Before starting a study, we set a threshold that can be used to determine if the \(P\)-value is small enough to reject the null hypothesis. This number is called the significance level and is denoted by the symbol \(\alpha\) (pronounced “alpha”.)

Common values for \(\alpha\) are 0.05, 0.01 and 0.1.

We will use the same decision rule for all hypothesis tests:

If the \(P\)-value is less than \(\alpha\), we reject the null hypothesis.
If the \(P\)-value is greater than \(\alpha\), we fail to reject the null hypothesis.

Memory Aid: If \(P\) is low, reject \(H_O\)

Where “low” means less than \(\alpha\).

Mistaking Randomness for Signal

Randomization is used to design statistical experiments to avoid bias in our samples, but sometimes that randomness can lead to results that look significant just by chance.

Consider a clinical trial looking at 5-year survival rates for a new cancer therapy with 3 different treatments. We randomly assign patients to each treatment group.

There is a chance that the hardiest patients all end up in the same treatment group making it look like their treatment is better, but it wasn’t because of the treatment.

When we conclude that there is a relationship between X and Y, when what we observed was actually “noise”, we have committed a Type I error.

DEFINITION: Type I Error: Rejecting a TRUE null hypothesis. In some contexts this is called a FALSE POSITIVE

Because \(\alpha\) is our decision point for rejecting the null hypothesis, \(\alpha\) is the probability of rejecting a TRUE null hypothesis, meaning \(\alpha\) is the probability of a Type I error.

If we make \(\alpha\) very small, we will reject \(H_0\) less often and avoid Type I errors. But that means that we are MORE likely to fail to reject the null hypothesis when we SHOULD have rejected it.

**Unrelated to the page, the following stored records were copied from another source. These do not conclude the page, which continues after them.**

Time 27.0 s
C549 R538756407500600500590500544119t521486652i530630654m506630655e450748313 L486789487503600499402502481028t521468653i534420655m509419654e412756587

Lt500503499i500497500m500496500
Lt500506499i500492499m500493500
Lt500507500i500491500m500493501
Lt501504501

This is a Type II error.

DEFINITION: Type II Error: Failing to Reject a FALSE null hypothesis. In some contexts this is called a FALSE NEGATIVE.

For example, if we failed to find evidence that the new cancer therapy worked but it really WAS effective, then we missed out on an a new, life-saving breakthrough.

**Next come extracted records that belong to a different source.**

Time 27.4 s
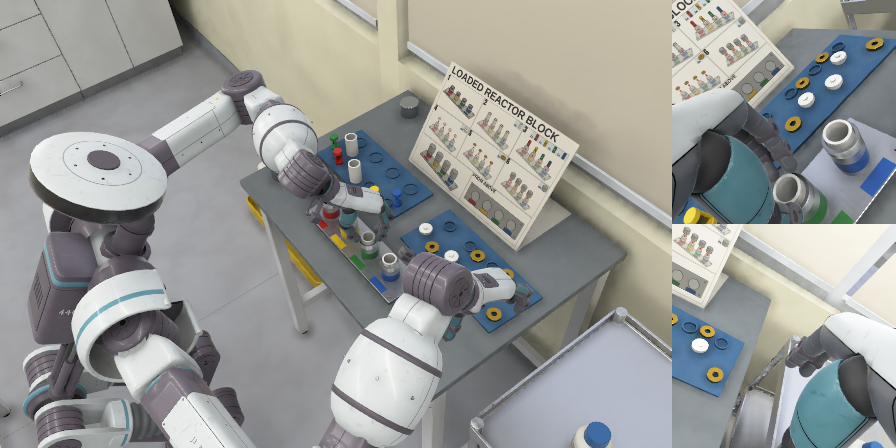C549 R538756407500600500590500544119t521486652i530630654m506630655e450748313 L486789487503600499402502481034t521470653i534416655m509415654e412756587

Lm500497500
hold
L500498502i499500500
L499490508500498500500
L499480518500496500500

Choosing Alpha and Understanding Error Types

Choosing an appropriate alpha level involves balancing the risk of making Type I and Type II errors

The “best” choice for alpha depends on the context of the research. In exploratory research, a higher alpha (e.g., 0.10) might be acceptable to avoid missing potentially important effects. In situations where making a false positive conclusion could have serious consequences, a lower alpha (e.g., 0.01 or even lower) is preferred.

If the \(\alpha\) value (the probability of committing a Type I error) is very small, the probability of committing a Type II error will be large. Conversely, if \(\alpha\) is allowed to be very large, then the probability of committing a Type II error will be very small.

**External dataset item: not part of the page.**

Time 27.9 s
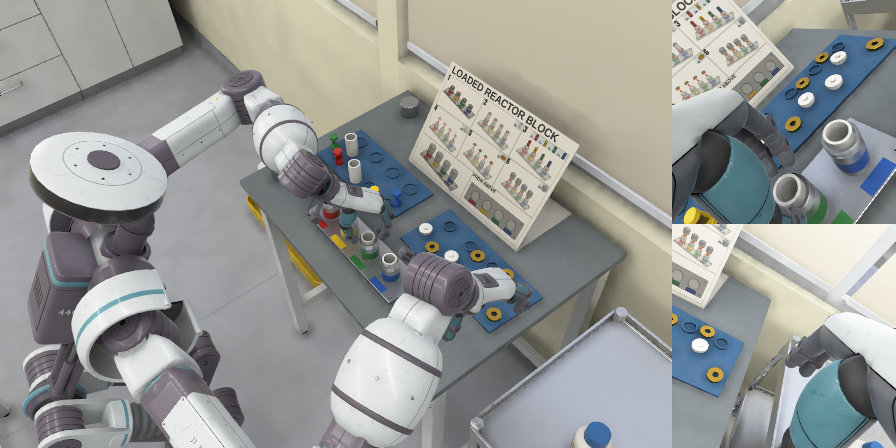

A level of significance of \(\alpha=0.05\) seems to strike a good balance between the probabilities of committing a Type I versus a Type II error. However, there may be instances where it will be important to choose a different value for \(\alpha\). The important thing is to choose \(\alpha\) before you collect your data. Typical choices of \(\alpha\) are \(0.05\) (most common), \(0.1\), and \(0.01\).

Visualizing Error

The graph below illustrates the relationship between Type I and Type II errors. The red distribution represents the Null Hypothesis, the sampling distribution of mean lengths of foot-long sandwiches, assuming \(\mu_0=12\).

The blue distribution represents the “TRUE” distribution with a mean, \(\mu_{truth}=11.2\). We never know this in the real world, but to illustrate, here is a situation where the true population mean is, in fact, less than 12. The right decision would be to REJECT \(H_0\).

If we set \(\alpha = 0.01\) (red shaded area), we can see that any sample mean to the right of the cutoff would fail to reject the null hypothesis. This mistake would be a Type II error.

While we don’t know what the “TRUE” distribution is, we can see the relationship between moving the cutoff based on \(\alpha\) would do to the probability of failing to reject the null hypothesis even when it is FALSE.